Queen dowager of Joseon
- Tenure: 16 January 1864 – 12 June 1878
- Predecessor: Queen Dowager Myeongheon
- Successor: None

Queen consort of Joseon
- Tenure: 17 November 1851 – 16 January 1864
- Predecessor: Queen Hyojeong
- Successor: Queen Myeongseong
- Born: 27 April 1837 Sunhwa-bang District, Hanseong, Joseon
- Died: 12 June 1878 (aged 41) Yanghwadang Hall, Changgyeonggung, Joseon
- Burial: Yereung Royal Tomb, Seosamneung Cluster, Goyang, Gyeonggi Province
- Spouse: Cheoljong of Joseon (m. 1851–1864)
- Issue: Yi Yung-jun

Posthumous name
- (see below)
- House: Andong Kim clan
- Father: Kim Mun-geun
- Mother: Internal Princess Consort Heungyang of the Yeoheung Min clan

= Queen Cheorin =

Queen of Joseon from 1851 to 1864

Queen Cheorin (27 April 1837 – 12 June 1878), of the Andong Kim clan, was queen consort of Joseon by marriage to King Cheoljong. She was known as Queen Dowager Myeongsun after the death of her husband and during King Gojong's reign. When King Gojong proclaimed the Korean Empire, the Queen was posthumously given the title of Cheorin, the Symbolic Empress.

==Biography==
=== Early life and marriage ===
Lady Kim was born into the (new) Andong Kim clan on 27 April 1837 as the eldest daughter of Kim Mun-geun and his second wife, Lady Min of the Yeoheung Min clan. She had one younger brother.
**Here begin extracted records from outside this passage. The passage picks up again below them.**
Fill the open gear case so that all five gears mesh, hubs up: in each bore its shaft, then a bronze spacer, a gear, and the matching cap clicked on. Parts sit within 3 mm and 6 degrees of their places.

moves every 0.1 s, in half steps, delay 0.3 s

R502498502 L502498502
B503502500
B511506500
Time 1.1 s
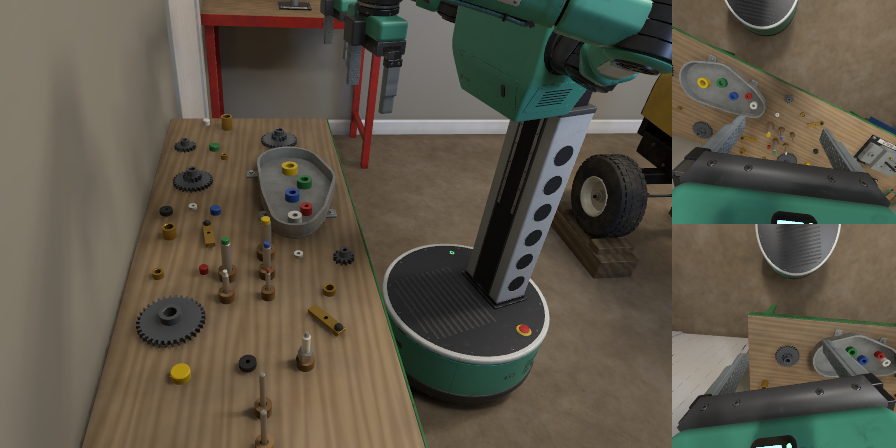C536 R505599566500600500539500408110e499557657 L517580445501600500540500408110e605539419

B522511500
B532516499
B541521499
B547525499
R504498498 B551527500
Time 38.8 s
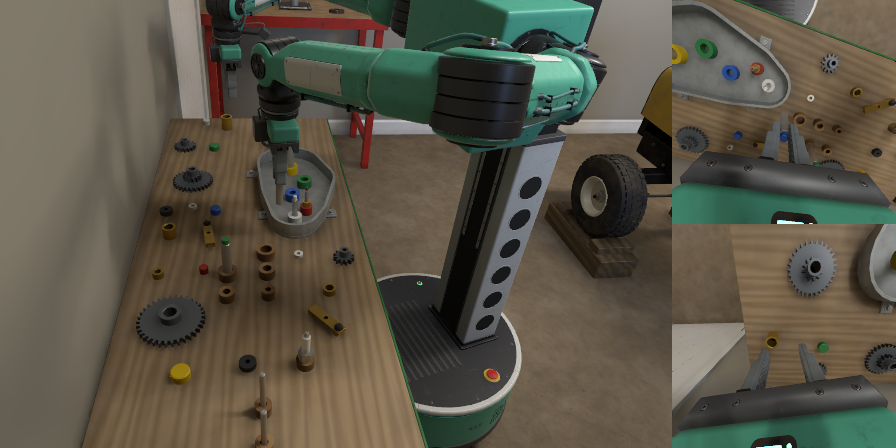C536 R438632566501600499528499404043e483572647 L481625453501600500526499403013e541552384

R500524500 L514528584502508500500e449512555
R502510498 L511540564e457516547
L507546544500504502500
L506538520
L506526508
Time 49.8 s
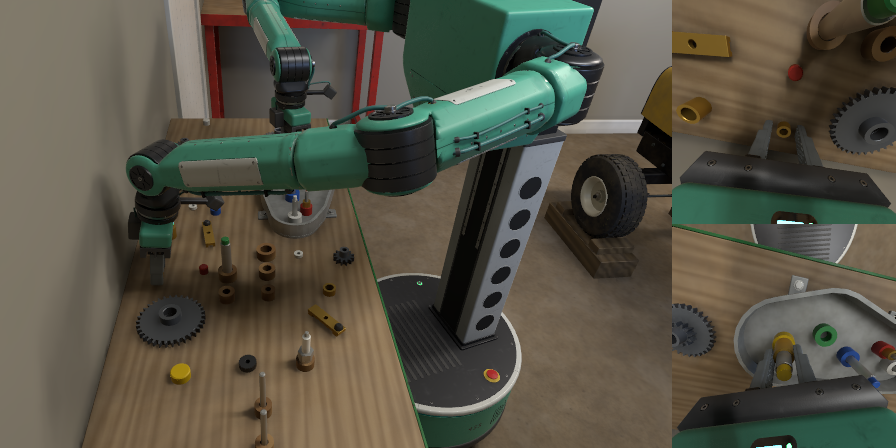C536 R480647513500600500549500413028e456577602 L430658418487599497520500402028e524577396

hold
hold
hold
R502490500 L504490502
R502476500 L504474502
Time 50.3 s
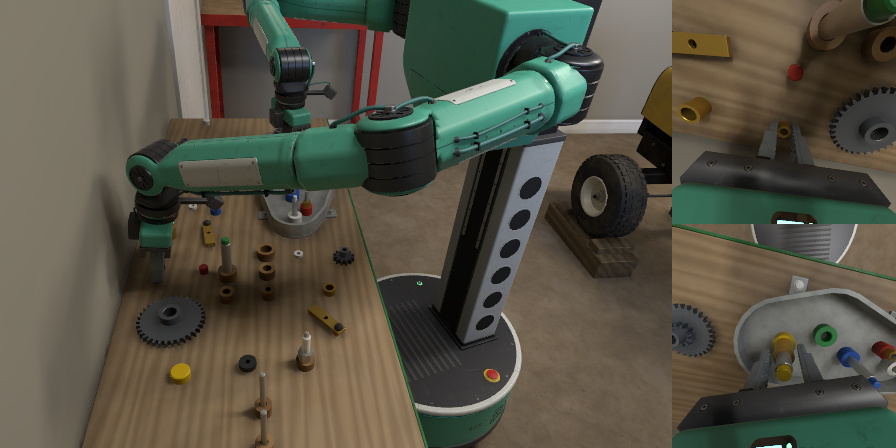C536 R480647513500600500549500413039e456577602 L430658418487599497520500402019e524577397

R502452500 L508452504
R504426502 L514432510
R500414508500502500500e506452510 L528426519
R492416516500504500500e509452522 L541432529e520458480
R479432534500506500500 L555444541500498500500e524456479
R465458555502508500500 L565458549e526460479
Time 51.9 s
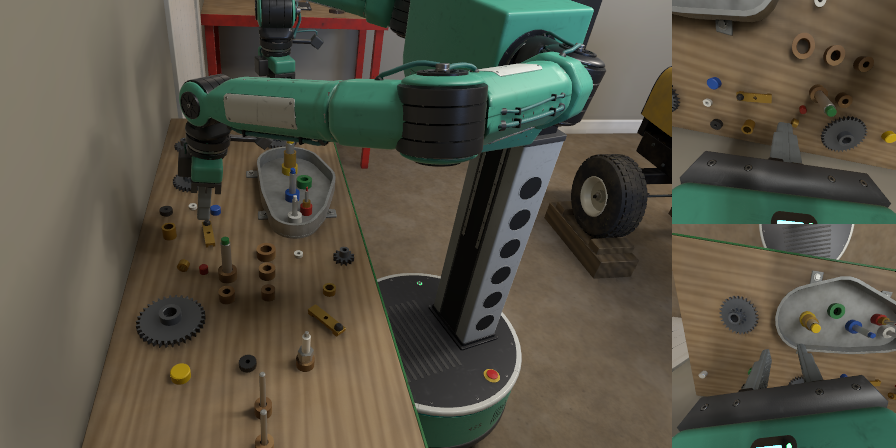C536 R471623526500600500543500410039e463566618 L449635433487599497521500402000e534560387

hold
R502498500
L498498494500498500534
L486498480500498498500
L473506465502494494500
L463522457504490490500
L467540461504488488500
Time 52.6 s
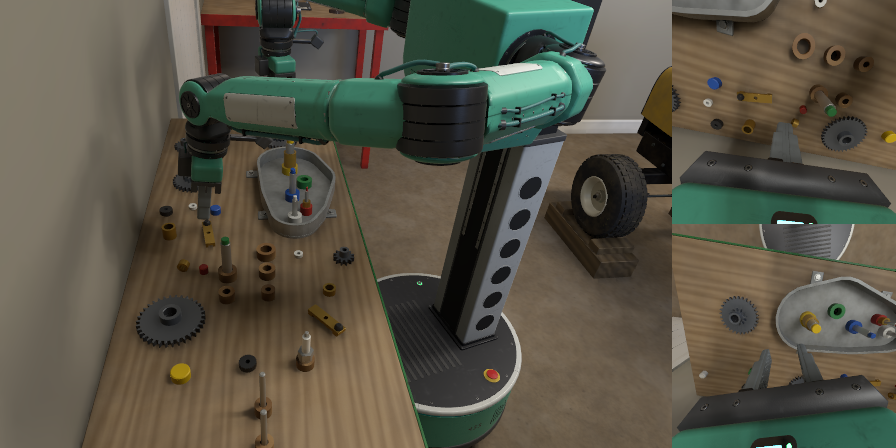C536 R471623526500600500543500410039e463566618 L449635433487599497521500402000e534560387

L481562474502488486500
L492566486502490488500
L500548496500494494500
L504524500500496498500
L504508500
As part of the Andong Kim clan's manipulation of King Cheoljong through Queen Sunwon, the 14-year-old Lady Kim married the 20-year-old King Cheoljong on November 17, 1851. As queen, it is said that she was not involved and did not side with her family in royal politics as she kept to herself.

As the parents of the Queen consort, Lady Min received the royal title of "Internal Princess Consort Heungyang of the Yeoheung Min clan". While her father received the royal title of "Internal Prince Yeongeun". Her father's first wife, Lady Yi, also received the royal title of "Internal Princess Consort Yeonyang of the Yeonan Yi clan" as she was also considered the mother of Lady Kim.

The Queen eventually gave birth to a son, Prince Royal Yi Yung-jun on 22 November 1858, but he died 6 months and 3 days later on 25 May 1859.

As Cheoljong fell deeper under his illness, the Grand Royal Queen Dowager Sinjeong saw an opportunity to advance the cause of the Pungyang Jo clan (the only true rival of the Andong Kim clan).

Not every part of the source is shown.